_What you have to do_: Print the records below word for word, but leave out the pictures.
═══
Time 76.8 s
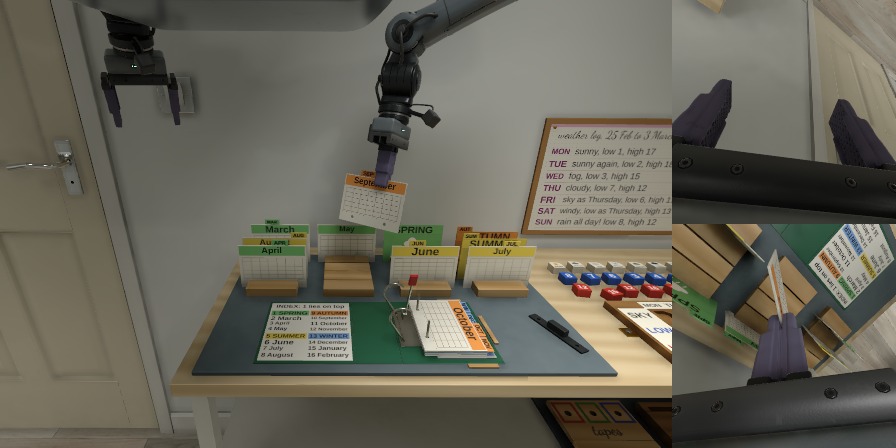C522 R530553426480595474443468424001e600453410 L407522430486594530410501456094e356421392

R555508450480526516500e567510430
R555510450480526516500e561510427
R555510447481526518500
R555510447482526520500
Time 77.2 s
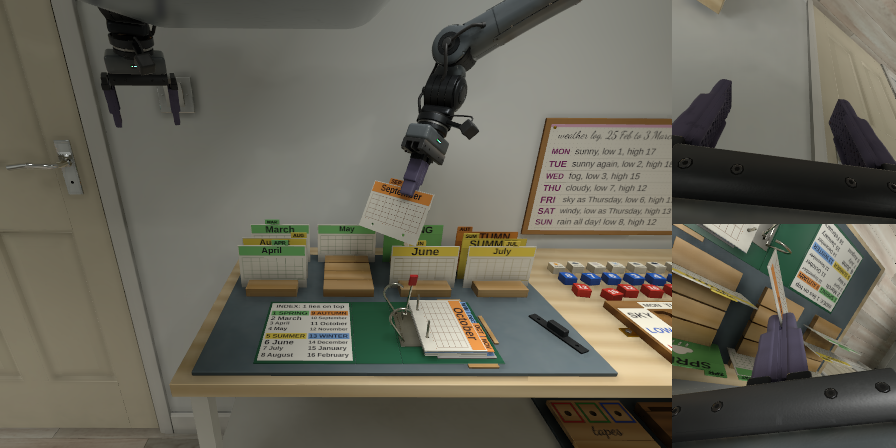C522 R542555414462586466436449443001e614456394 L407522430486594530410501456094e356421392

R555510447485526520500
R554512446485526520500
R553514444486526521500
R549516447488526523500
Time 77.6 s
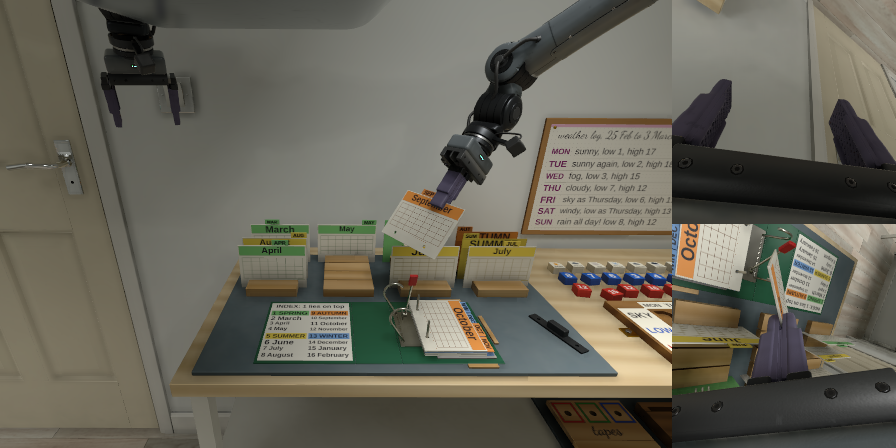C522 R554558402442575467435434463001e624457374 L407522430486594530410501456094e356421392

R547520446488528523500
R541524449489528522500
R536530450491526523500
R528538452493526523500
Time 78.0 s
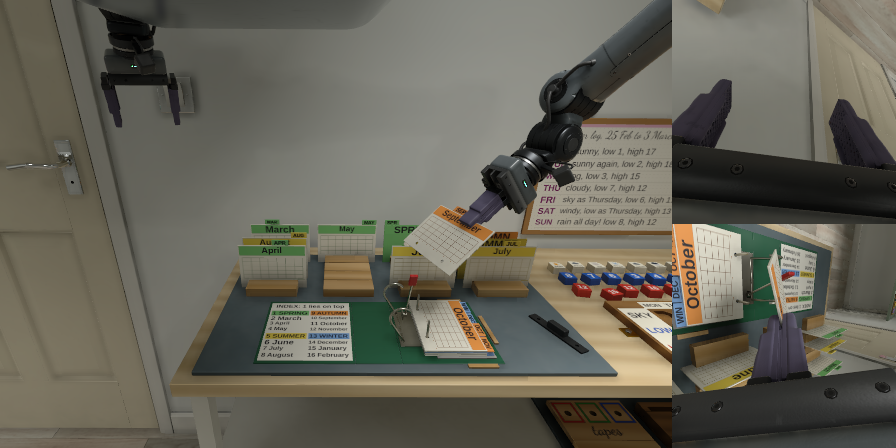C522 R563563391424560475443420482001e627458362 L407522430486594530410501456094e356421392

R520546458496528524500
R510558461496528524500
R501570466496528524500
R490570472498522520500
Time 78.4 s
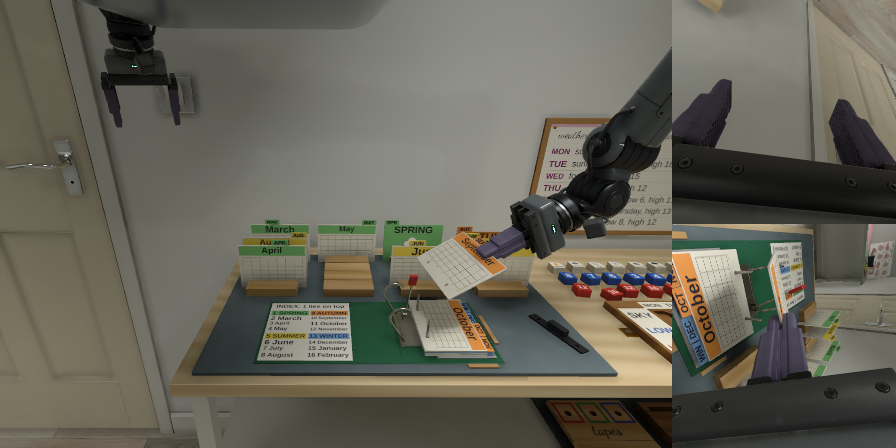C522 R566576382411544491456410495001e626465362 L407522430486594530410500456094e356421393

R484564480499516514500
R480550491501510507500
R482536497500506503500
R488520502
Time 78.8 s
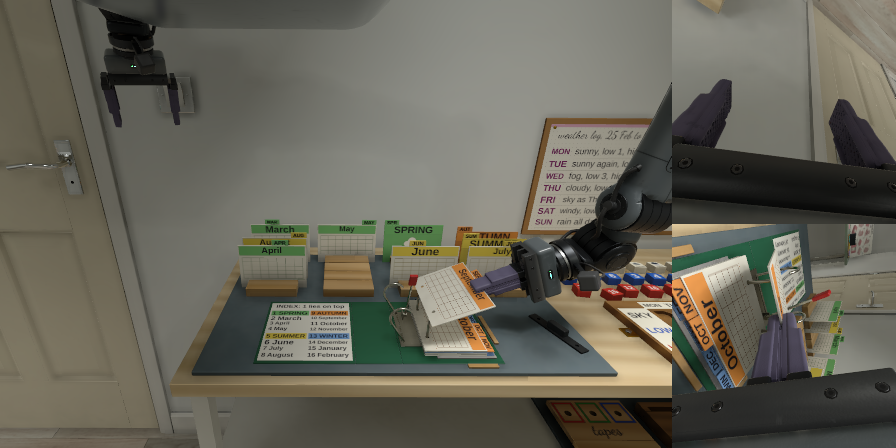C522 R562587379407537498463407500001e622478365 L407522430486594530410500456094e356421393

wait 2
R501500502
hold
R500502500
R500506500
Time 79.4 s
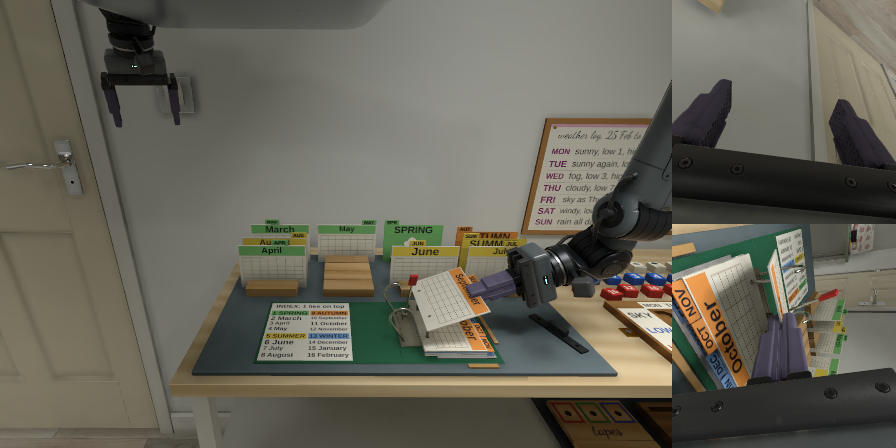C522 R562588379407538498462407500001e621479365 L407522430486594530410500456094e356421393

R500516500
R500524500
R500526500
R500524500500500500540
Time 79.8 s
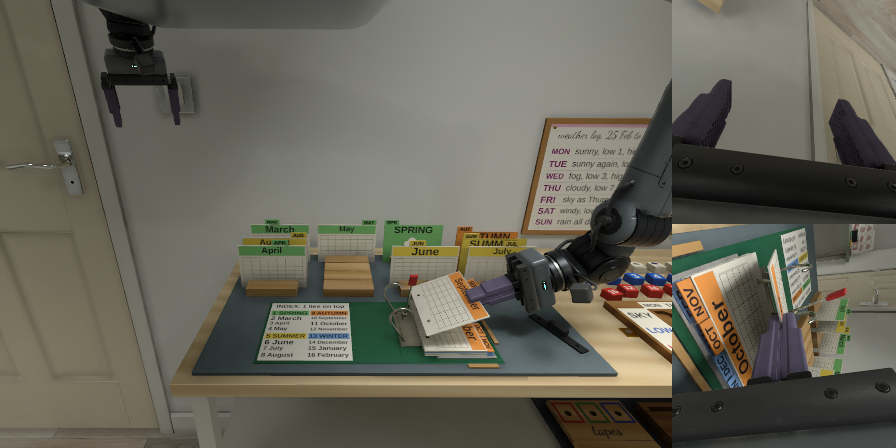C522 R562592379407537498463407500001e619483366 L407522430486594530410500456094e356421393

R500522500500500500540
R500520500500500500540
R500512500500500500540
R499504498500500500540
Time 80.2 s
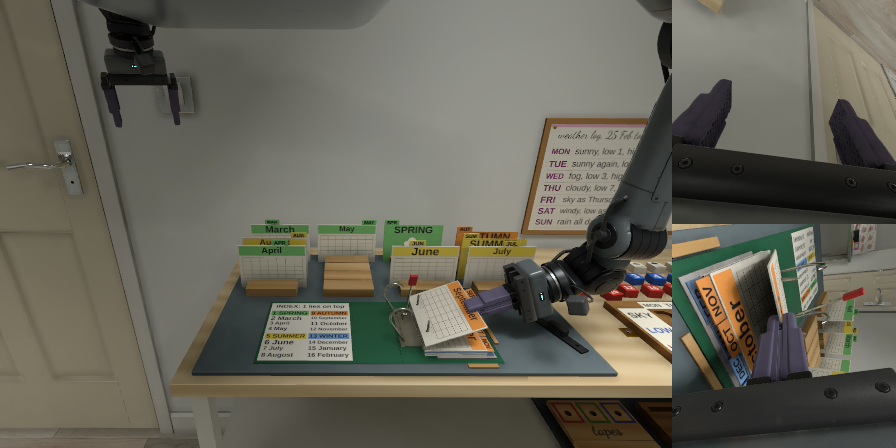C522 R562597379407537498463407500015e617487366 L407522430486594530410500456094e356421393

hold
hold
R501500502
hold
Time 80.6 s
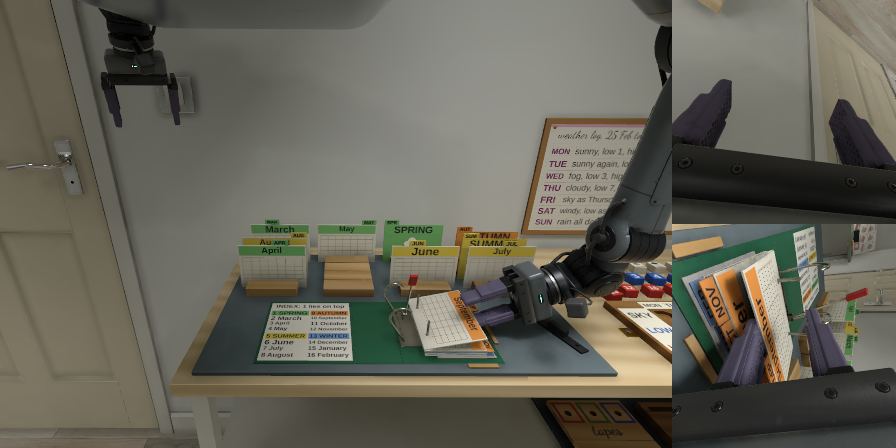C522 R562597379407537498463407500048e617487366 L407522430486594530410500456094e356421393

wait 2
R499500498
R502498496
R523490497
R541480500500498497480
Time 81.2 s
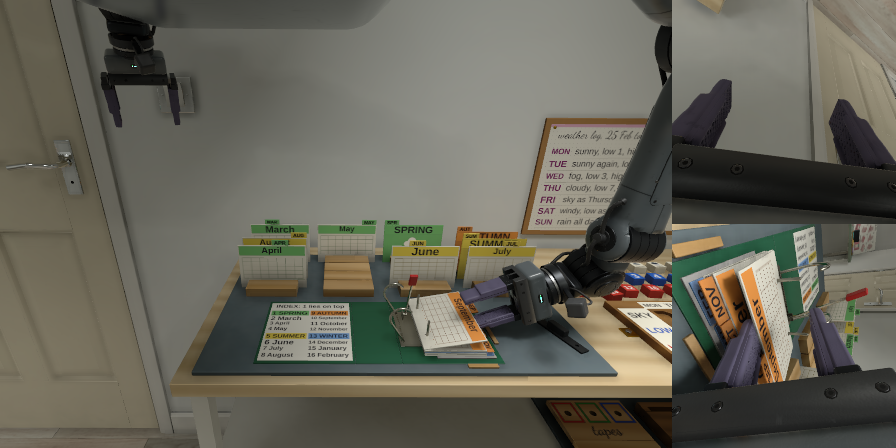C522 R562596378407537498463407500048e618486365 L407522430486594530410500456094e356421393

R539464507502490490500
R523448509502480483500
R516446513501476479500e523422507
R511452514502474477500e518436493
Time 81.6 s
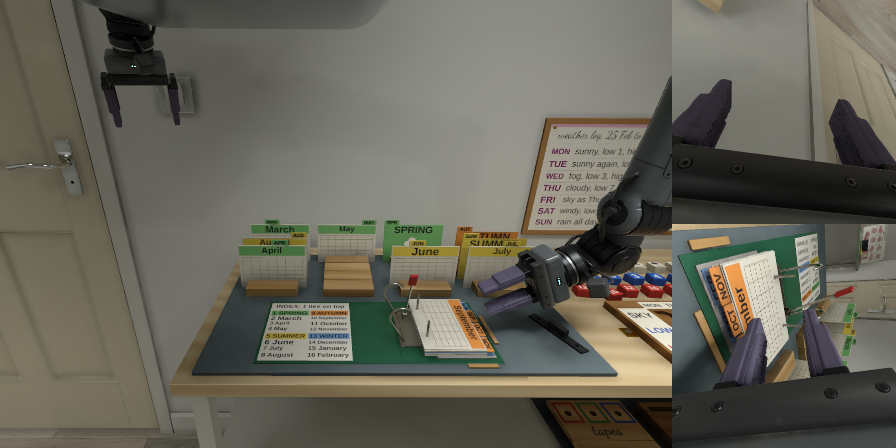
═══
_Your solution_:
Time 76.8 s
C522 R530553426480595474443468424001e600453410 L407522430486594530410501456094e356421392

R555508450480526516500e567510430
R555510450480526516500e561510427
R555510447481526518500
R555510447482526520500
Time 77.2 s
C522 R542555414462586466436449443001e614456394 L407522430486594530410501456094e356421392

R555510447485526520500
R554512446485526520500
R553514444486526521500
R549516447488526523500
Time 77.6 s
C522 R554558402442575467435434463001e624457374 L407522430486594530410501456094e356421392

R547520446488528523500
R541524449489528522500
R536530450491526523500
R528538452493526523500
Time 78.0 s
C522 R563563391424560475443420482001e627458362 L407522430486594530410501456094e356421392

R520546458496528524500
R510558461496528524500
R501570466496528524500
R490570472498522520500
Time 78.4 s
C522 R566576382411544491456410495001e626465362 L407522430486594530410500456094e356421393

R484564480499516514500
R480550491501510507500
R482536497500506503500
R488520502
Time 78.8 s
C522 R562587379407537498463407500001e622478365 L407522430486594530410500456094e356421393

wait 2
R501500502
hold
R500502500
R500506500
Time 79.4 s
C522 R562588379407538498462407500001e621479365 L407522430486594530410500456094e356421393

R500516500
R500524500
R500526500
R500524500500500500540
Time 79.8 s
C522 R562592379407537498463407500001e619483366 L407522430486594530410500456094e356421393

R500522500500500500540
R500520500500500500540
R500512500500500500540
R499504498500500500540
Time 80.2 s
C522 R562597379407537498463407500015e617487366 L407522430486594530410500456094e356421393

hold
hold
R501500502
hold
Time 80.6 s
C522 R562597379407537498463407500048e617487366 L407522430486594530410500456094e356421393

wait 2
R499500498
R502498496
R523490497
R541480500500498497480
Time 81.2 s
C522 R562596378407537498463407500048e618486365 L407522430486594530410500456094e356421393

R539464507502490490500
R523448509502480483500
R516446513501476479500e523422507
R511452514502474477500e518436493
Time 81.6 s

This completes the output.